Berg der Klärung

Früher gab es Kampfdemonstrationen am 1. Mai mit bitter notwendigen Anliegen, dann verordnete Vorbeimärsche mit viel Pomp und Fahnenstoff. Heute schwärmen alle aus zu privaten Fahrten in die Natur oder anderen Vergnügungen. So auch wir. Schon länger stand der Helpter Berg, die höchste Erhebung in MV, auf dem Plan. Als Wegweiser weithin sichtbar der weiß-rote Sendemast über dem stattlichen Buchenwald der Hügelkette. Beim ‚Aufstieg’ finden sich kurvige Stöcke, die fehlendes Nordic-Walking-Gerät völlig vergessen machen. Die Sonne lässt das frische Frühlingslaub zart und transparent erscheinen. Die Lungen füllen sich mit Waldluft, fast, als rinne frisches Wasser durch die Kehle. Auf dem Gipfel sind wir die einzigen menschlichen Wesen, umgeben von grüner Natur. Vor dem geodätischen Markstein eine Bank mit Messingtafel an der Lehne, die mitteilt, dass diese beim 3. Gipfelgottesdienst zum Johannisfest 2009 durch die Kirchengemeinde Woldegk dort aufgestellt wurde. Ein schmiedeeisernes Kreuz steht auf dem Platz, im Kreuzungspunkt die Zahl 179, die Höhe in Metern über NN. Auf der Bank liegt ein Gipfelbuch für Gäste, die es ‚geschafft’ haben. Wir ruhen aus, schauen still in die grünen Gewölbe. Dann finden sich Worte, eine kleine Berg-Hymne:

 

1. Mai, 1. Mai,

ach, wären alle Menschen frei;

bis dahin aber ist’s noch weit,

ein riesig großes Menschheitswerk,

vorweg genommen doch zu zweit –

die Freiheit auf dem Helpter Berg,

die haben wir heute errungen,

drum sei Gott Lob gesungen.

 

Ein älteres Paar gesellt sich zu uns und wir erfahren Näheres über diesen Ort, als er militärisch abgesperrt war, danach einen Aussichtsturm hatte, dem Natur und menschliche Hand irgendwann den Garaus machten.
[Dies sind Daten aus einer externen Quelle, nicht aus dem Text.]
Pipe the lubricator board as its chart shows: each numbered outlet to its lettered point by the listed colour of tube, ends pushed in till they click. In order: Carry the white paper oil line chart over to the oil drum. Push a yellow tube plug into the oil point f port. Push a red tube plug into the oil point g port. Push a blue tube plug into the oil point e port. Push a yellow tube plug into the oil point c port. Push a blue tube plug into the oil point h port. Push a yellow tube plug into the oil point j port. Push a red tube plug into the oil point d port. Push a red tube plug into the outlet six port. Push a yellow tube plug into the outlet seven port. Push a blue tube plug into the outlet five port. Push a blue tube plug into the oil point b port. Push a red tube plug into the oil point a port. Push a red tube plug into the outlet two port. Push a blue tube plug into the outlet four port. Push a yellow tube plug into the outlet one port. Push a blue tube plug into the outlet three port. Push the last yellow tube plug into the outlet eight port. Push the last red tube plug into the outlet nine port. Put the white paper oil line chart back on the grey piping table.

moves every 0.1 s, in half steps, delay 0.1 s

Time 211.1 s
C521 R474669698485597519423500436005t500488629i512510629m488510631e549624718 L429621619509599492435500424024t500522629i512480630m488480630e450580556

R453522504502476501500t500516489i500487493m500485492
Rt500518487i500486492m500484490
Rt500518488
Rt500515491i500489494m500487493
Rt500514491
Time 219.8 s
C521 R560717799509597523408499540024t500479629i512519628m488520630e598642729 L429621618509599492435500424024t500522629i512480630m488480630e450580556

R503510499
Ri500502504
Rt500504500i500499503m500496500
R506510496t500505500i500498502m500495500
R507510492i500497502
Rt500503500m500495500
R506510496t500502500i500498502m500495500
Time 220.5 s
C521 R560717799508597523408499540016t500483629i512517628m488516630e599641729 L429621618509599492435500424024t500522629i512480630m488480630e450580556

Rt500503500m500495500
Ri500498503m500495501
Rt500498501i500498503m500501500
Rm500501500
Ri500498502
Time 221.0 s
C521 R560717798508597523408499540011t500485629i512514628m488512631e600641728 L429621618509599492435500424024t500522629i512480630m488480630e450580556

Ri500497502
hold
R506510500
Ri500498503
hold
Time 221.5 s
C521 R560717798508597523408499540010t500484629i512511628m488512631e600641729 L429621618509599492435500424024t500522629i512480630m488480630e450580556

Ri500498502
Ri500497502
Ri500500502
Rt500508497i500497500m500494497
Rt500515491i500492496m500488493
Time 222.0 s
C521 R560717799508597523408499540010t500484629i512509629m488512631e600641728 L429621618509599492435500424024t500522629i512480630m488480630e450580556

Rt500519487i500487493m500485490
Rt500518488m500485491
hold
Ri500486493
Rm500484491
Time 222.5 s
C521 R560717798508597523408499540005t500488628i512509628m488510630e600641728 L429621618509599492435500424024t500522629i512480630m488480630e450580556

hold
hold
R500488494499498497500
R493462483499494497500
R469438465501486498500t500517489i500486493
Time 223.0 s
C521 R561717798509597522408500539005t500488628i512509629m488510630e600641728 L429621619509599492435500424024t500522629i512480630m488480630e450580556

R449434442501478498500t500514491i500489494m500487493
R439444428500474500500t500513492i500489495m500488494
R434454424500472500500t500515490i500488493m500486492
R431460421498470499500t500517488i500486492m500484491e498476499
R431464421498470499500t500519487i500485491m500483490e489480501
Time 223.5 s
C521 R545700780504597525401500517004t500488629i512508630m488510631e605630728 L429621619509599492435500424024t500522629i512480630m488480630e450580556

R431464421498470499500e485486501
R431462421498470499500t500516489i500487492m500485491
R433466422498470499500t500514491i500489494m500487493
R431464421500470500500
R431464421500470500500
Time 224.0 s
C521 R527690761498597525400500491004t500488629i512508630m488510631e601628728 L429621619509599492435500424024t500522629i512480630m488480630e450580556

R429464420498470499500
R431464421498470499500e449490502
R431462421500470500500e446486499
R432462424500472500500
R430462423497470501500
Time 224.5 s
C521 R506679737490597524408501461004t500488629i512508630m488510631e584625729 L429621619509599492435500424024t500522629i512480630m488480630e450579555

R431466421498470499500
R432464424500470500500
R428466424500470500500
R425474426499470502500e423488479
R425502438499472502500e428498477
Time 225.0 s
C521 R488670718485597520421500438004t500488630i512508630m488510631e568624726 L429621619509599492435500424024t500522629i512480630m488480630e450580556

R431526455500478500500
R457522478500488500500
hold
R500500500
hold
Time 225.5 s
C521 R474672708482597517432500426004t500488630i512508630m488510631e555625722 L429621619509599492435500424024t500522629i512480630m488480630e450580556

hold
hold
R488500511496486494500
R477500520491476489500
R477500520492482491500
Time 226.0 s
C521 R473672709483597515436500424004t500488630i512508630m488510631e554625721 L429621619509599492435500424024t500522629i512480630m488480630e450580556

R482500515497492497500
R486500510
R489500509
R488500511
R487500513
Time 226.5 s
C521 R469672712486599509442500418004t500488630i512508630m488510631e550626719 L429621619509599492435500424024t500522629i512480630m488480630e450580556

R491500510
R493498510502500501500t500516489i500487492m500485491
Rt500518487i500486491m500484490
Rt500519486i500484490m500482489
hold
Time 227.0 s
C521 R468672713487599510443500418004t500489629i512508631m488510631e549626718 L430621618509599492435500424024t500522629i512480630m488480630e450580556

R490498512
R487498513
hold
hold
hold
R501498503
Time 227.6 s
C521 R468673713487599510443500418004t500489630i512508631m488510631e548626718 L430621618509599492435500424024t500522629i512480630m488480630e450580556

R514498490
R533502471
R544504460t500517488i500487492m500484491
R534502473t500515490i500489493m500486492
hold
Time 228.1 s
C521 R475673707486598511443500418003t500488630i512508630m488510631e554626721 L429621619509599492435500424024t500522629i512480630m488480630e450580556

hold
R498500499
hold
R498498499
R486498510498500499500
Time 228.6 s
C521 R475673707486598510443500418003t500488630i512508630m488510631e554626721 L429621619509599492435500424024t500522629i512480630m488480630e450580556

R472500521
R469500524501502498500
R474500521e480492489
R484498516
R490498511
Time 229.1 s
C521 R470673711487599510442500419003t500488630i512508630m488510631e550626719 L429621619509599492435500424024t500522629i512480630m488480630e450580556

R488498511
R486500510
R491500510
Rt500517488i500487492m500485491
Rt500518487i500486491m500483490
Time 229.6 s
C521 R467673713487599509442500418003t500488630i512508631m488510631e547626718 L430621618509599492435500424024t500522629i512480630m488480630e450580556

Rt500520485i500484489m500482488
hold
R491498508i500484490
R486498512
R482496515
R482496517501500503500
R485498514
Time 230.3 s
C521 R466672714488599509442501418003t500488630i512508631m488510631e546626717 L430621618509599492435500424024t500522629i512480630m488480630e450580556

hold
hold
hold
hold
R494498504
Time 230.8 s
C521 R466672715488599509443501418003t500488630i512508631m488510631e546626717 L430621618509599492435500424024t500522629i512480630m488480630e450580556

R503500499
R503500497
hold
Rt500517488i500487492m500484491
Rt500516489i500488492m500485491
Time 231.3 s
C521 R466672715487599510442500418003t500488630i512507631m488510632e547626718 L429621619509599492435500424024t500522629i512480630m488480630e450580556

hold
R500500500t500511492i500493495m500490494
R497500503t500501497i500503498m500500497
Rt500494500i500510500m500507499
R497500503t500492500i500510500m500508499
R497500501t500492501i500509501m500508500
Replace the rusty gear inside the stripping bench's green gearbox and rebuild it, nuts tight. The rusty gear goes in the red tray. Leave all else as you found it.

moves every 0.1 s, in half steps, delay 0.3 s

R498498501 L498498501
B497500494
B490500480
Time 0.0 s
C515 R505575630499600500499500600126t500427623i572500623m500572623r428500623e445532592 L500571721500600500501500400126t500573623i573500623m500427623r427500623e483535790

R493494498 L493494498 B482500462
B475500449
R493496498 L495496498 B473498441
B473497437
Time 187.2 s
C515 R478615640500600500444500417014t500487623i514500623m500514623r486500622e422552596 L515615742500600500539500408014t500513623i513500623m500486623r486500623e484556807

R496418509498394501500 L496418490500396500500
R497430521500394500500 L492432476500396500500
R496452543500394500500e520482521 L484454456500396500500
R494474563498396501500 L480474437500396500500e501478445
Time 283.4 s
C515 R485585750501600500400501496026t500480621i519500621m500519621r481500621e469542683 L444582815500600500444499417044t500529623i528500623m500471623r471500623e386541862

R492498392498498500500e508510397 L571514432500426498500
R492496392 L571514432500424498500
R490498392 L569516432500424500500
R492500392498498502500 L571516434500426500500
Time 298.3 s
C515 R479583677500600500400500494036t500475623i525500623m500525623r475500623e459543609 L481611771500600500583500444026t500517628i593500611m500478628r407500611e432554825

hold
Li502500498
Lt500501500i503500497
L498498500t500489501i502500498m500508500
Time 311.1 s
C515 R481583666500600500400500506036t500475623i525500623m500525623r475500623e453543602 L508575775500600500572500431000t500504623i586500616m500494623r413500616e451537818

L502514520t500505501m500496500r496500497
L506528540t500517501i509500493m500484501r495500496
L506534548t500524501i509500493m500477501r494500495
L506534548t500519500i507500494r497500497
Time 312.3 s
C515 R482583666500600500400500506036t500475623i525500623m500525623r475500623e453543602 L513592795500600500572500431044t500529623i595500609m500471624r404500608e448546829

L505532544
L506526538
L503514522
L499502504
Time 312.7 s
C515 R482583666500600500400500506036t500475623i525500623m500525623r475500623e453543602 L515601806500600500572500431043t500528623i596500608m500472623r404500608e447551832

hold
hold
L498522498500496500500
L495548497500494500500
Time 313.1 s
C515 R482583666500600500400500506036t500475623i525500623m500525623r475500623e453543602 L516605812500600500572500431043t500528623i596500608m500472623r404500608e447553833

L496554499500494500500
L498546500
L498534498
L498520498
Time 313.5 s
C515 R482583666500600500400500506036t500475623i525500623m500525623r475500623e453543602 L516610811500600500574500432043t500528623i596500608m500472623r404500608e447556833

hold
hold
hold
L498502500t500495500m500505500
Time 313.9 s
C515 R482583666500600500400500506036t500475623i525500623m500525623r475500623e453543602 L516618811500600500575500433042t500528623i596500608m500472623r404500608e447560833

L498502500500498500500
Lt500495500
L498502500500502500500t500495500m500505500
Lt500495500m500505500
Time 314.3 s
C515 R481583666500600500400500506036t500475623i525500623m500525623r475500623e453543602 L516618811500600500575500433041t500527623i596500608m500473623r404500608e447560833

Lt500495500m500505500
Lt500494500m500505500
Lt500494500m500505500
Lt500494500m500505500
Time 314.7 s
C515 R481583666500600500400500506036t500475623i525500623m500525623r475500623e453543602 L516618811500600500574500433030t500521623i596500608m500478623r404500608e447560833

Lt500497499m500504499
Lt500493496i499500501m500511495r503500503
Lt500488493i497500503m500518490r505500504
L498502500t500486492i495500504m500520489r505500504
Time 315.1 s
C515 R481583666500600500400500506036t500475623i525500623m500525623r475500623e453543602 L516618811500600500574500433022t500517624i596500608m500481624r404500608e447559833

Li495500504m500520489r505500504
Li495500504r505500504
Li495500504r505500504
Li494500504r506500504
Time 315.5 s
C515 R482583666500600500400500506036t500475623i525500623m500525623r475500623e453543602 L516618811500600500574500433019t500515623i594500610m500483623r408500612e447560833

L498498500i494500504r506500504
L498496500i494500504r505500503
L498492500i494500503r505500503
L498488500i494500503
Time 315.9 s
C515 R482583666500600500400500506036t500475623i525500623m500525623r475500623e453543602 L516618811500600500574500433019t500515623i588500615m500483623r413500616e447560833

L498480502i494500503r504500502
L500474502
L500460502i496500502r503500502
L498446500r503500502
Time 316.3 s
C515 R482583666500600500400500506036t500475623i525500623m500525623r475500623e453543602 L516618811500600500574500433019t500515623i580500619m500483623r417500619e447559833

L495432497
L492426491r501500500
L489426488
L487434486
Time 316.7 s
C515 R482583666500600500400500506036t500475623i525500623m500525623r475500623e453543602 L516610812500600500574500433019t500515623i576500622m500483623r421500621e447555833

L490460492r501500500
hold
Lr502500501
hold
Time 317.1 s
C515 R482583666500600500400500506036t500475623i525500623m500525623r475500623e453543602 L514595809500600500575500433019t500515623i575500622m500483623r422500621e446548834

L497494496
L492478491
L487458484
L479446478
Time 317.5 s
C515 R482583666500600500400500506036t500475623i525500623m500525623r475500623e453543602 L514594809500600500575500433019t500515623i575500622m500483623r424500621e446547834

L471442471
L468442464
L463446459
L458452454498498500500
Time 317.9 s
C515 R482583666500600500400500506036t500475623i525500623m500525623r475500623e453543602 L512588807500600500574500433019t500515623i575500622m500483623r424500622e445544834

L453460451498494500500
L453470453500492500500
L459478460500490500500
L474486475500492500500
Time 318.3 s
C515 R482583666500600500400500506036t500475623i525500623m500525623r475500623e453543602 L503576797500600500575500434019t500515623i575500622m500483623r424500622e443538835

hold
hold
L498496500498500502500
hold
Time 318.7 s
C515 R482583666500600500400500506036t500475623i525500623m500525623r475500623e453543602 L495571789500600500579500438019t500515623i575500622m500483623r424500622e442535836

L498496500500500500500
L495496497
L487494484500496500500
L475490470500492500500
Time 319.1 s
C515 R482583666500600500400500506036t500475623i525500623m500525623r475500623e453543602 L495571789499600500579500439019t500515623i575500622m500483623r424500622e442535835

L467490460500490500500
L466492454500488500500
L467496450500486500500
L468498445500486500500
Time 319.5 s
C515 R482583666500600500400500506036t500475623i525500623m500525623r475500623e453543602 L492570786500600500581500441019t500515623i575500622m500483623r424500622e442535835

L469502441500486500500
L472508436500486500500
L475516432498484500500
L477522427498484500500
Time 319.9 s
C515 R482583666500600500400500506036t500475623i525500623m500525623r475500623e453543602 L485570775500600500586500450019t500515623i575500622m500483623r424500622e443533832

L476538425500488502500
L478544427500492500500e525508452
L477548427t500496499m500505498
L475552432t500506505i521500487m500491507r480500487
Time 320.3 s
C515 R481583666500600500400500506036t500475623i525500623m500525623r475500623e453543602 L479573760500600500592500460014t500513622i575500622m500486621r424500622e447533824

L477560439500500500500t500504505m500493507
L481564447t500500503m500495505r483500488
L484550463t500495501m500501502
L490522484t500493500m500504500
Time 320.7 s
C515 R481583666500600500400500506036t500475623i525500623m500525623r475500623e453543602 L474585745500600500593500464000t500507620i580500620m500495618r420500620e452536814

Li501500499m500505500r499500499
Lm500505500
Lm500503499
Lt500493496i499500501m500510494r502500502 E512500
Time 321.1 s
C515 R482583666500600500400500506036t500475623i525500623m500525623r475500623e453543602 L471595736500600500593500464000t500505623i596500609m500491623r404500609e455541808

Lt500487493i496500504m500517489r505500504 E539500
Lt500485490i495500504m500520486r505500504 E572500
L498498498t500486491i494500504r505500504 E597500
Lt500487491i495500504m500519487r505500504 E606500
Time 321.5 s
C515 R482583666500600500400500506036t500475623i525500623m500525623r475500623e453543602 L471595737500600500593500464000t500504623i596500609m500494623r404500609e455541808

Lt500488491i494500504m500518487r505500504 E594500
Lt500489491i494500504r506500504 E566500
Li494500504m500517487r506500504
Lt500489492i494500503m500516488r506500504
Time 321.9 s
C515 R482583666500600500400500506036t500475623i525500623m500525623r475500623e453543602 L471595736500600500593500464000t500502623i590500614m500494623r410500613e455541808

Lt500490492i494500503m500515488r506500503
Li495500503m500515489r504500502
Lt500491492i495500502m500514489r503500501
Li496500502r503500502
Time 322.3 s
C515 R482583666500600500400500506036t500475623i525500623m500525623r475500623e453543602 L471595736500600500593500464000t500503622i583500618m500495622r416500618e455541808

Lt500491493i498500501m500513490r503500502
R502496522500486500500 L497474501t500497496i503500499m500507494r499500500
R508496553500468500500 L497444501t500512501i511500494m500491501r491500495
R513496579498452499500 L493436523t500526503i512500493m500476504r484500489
Wir richten gemeinsam das mutwillig in Schieflage gebrachte Kreuz, reparieren notdürftig den Behälter für das Gipfelbuch, sprechen über die Lage an diesem Ort und anderswo. Dann wünschen wir uns gegenseitig den weiteren Tag schön. Am Fuße des Berges schauen wir auf das sonnenbeschienene gelbe Rapsfeld vor uns und noch einmal zurück auf den beschatteten, ansteigenden Weg: Kein Berg der Verklärung, aber einer der Klärung – das war er für uns heute ganz sicher.